Es gehört otium dazu, zu lieben, und das fehlte mir nun nicht auf Ulvedal. Auch waren da Mädchen genug; aber die eine kam für mich der andern in den Weg. Es ging mir wie dem Berauschten, der mitten auf dem Markte mit dem Hausschlüssel in der Hand dastand und nach den unablässig herumsegelnden Häusern stach.

Die hübschesten von allen denen, die ich sah, waren zweifellos die beiden Töchter des Kammerrats selbst; aber sie waren beide gleich hübsch; so daß ich nie wußte, welcher ich den Vorzug geben sollte, wenn sie nebeneinander standen. Und waren sie nicht zusammen, schien mir die Anwesende ihn stets zu beanspruchen.

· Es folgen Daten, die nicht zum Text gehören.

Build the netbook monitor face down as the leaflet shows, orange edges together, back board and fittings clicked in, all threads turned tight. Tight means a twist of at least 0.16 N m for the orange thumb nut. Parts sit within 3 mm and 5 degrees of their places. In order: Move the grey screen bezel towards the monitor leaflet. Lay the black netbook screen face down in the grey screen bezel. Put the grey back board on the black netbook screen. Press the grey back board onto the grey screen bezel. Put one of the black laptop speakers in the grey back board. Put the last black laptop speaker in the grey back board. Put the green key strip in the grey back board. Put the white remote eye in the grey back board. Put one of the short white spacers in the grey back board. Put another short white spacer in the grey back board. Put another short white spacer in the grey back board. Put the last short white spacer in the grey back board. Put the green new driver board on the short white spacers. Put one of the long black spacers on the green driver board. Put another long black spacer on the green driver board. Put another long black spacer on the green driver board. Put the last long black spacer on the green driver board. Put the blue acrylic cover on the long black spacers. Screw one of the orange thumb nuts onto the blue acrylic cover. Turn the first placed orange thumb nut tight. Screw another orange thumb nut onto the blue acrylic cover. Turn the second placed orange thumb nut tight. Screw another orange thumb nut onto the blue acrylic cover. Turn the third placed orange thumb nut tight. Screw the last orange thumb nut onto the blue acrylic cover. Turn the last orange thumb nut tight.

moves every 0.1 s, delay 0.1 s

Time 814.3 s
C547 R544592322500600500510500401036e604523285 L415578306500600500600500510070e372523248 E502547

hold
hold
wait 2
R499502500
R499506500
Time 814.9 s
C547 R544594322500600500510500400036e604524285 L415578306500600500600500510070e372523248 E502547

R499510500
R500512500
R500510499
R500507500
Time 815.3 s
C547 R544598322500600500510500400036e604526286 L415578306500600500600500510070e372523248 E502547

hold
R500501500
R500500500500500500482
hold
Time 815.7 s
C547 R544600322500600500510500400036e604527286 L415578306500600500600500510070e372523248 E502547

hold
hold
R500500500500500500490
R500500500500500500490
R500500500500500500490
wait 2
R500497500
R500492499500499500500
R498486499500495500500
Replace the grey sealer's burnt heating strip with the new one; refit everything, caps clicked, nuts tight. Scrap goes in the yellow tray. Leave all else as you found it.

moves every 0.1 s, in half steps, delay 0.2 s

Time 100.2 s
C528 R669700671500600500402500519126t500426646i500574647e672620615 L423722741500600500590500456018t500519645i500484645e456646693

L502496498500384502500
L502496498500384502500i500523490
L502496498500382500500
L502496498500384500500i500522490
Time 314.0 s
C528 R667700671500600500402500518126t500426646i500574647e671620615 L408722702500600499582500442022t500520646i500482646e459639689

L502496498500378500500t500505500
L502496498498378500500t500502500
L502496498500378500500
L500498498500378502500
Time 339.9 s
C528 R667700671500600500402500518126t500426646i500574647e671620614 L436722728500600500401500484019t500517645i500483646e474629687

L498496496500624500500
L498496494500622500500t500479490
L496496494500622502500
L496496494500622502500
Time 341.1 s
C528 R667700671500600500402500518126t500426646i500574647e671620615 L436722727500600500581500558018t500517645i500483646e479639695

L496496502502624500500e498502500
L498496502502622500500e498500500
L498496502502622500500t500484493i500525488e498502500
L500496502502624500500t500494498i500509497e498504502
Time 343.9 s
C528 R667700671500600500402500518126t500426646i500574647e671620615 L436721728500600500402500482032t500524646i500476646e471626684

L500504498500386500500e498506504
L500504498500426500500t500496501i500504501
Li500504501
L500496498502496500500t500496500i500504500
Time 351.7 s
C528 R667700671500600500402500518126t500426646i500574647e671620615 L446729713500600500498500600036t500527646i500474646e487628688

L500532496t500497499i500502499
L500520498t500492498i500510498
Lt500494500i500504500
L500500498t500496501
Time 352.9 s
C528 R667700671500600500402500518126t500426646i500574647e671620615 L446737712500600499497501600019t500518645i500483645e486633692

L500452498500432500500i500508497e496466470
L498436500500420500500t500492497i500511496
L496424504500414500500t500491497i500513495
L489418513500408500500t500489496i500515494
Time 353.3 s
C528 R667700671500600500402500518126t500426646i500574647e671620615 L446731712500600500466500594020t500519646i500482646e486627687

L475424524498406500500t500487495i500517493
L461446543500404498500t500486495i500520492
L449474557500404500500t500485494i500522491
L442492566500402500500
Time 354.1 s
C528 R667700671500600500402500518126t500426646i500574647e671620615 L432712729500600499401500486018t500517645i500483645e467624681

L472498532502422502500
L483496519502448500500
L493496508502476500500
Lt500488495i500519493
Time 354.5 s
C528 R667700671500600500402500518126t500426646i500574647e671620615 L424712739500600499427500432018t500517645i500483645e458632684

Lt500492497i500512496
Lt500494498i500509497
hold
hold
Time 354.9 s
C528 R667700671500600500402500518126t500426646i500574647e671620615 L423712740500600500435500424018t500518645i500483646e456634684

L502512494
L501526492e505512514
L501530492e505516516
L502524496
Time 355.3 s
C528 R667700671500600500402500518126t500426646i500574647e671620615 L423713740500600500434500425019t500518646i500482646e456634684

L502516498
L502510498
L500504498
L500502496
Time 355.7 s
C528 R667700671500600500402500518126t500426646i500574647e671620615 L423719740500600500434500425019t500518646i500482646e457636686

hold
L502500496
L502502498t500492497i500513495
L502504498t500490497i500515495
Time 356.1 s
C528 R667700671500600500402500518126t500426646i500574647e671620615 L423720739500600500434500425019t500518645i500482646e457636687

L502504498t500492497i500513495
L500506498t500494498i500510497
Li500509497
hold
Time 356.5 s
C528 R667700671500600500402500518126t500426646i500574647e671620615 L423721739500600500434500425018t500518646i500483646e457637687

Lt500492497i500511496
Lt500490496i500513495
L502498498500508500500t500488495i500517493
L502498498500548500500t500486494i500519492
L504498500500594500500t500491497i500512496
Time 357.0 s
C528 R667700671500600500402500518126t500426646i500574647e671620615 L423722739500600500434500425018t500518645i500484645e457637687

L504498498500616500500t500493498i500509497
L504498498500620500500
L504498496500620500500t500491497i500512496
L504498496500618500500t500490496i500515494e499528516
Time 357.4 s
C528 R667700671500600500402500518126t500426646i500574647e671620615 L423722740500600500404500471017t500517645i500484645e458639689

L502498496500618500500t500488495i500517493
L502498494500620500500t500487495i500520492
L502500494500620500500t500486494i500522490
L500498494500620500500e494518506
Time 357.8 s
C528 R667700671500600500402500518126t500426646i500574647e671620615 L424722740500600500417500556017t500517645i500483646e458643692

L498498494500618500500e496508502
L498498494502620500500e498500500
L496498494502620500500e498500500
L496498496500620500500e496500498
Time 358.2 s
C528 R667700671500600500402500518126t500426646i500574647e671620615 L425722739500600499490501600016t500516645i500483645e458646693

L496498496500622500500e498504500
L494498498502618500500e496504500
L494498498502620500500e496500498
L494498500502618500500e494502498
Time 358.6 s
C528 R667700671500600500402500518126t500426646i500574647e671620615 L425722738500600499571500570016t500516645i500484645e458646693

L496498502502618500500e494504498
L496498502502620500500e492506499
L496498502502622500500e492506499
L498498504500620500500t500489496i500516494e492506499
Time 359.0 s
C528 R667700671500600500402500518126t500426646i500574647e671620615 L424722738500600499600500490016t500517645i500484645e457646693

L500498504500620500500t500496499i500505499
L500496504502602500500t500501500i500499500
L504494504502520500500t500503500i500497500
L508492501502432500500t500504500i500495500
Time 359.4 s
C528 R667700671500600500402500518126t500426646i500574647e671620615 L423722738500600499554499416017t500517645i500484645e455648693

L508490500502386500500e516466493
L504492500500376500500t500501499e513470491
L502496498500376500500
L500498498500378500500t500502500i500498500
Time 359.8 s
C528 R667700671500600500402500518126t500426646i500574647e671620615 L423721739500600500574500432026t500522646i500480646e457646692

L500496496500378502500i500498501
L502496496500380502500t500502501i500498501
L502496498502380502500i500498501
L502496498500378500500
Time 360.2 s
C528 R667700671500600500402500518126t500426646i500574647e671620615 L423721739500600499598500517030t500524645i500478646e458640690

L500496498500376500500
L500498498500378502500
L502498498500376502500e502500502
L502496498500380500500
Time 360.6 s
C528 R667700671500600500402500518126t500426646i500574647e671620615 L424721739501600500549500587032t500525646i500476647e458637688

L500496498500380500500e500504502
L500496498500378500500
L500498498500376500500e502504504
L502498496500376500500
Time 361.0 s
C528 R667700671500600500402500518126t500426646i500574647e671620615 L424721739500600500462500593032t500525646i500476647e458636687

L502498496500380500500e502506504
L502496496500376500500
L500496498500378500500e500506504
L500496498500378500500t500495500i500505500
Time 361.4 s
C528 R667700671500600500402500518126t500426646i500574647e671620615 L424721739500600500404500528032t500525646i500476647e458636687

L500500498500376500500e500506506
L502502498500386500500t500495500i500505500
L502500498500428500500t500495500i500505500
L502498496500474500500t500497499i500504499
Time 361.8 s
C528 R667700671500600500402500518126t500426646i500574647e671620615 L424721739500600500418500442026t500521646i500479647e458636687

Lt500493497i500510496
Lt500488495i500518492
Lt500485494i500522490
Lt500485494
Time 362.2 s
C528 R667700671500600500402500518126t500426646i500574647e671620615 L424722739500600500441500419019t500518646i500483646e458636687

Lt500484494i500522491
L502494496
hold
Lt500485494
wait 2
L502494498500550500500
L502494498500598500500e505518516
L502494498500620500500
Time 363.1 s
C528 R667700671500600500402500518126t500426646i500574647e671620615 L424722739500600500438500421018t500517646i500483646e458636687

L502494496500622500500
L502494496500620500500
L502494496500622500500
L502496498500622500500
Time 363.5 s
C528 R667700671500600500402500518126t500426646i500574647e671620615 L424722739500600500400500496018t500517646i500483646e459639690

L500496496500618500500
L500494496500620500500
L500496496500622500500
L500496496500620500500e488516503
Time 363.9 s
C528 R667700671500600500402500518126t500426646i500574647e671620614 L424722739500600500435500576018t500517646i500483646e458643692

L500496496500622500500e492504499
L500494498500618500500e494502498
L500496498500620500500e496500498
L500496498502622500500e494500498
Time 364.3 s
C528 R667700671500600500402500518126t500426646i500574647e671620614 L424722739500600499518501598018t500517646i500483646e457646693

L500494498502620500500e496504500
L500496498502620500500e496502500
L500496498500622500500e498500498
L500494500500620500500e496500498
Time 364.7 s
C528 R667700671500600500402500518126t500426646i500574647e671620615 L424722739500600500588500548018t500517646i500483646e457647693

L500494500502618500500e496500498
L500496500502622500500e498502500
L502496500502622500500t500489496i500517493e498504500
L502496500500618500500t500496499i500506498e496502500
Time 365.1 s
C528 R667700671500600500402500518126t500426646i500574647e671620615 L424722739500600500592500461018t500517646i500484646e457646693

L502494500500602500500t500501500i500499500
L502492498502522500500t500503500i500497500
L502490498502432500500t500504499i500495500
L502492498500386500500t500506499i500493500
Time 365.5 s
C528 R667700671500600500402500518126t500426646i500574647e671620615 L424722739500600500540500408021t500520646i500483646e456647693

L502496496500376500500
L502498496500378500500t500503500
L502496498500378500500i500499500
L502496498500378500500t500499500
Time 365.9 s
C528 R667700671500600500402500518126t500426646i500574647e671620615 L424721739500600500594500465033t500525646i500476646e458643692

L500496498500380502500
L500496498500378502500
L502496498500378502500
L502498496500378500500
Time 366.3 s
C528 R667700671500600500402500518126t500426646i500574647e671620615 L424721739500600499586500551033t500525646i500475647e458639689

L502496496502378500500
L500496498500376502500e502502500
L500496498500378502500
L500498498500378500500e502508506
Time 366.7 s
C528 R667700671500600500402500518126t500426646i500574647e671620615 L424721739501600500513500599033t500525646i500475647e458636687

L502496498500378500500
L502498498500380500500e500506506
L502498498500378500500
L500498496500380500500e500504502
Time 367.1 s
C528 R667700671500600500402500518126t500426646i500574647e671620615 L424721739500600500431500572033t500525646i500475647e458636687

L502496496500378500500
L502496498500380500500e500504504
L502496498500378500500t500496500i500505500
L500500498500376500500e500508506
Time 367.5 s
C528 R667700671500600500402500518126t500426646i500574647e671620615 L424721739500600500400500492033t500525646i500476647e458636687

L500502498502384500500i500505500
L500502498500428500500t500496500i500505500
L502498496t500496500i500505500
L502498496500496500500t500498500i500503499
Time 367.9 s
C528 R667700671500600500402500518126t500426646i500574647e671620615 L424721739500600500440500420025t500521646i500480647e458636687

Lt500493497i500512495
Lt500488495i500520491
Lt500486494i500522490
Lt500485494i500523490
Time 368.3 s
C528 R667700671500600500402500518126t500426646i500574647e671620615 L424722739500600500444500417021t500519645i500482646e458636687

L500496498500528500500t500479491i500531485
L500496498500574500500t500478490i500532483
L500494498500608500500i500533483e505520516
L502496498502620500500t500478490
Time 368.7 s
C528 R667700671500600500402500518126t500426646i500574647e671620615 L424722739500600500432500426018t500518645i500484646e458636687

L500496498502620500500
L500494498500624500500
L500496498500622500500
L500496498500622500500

Ob es nun von diesem Gleichgewicht in meiner geteilten Neigung oder davon kam, daß die jungen Mädchen im Grunde nicht mehr oder weniger als Alltagsfrauenzimmer mit glatter Oberfläche, aber ohne tieferen Grund waren – genug, ich konnte mir von der einen die Kaffeetasse reichen lassen, ohne einen elektrischen Schlag in den Fingern zu verspüren, und beim L'hombre-Tisch mit den andern scherzen, ohne mich zu verspielen. Selbst die Küsse, die mir bei den Weihnachtsspielen so reichlich zufielen, verursachten in meinem Herzen nicht jene süße Beklemmung, von der die Dichter so oft sprechen. – Niemand wird also daran zweifeln, daß ich nach der Ermattung des Tages und der Lustigkeit des Abends so fest schlief, als ob es gar keine Liebe gäbe.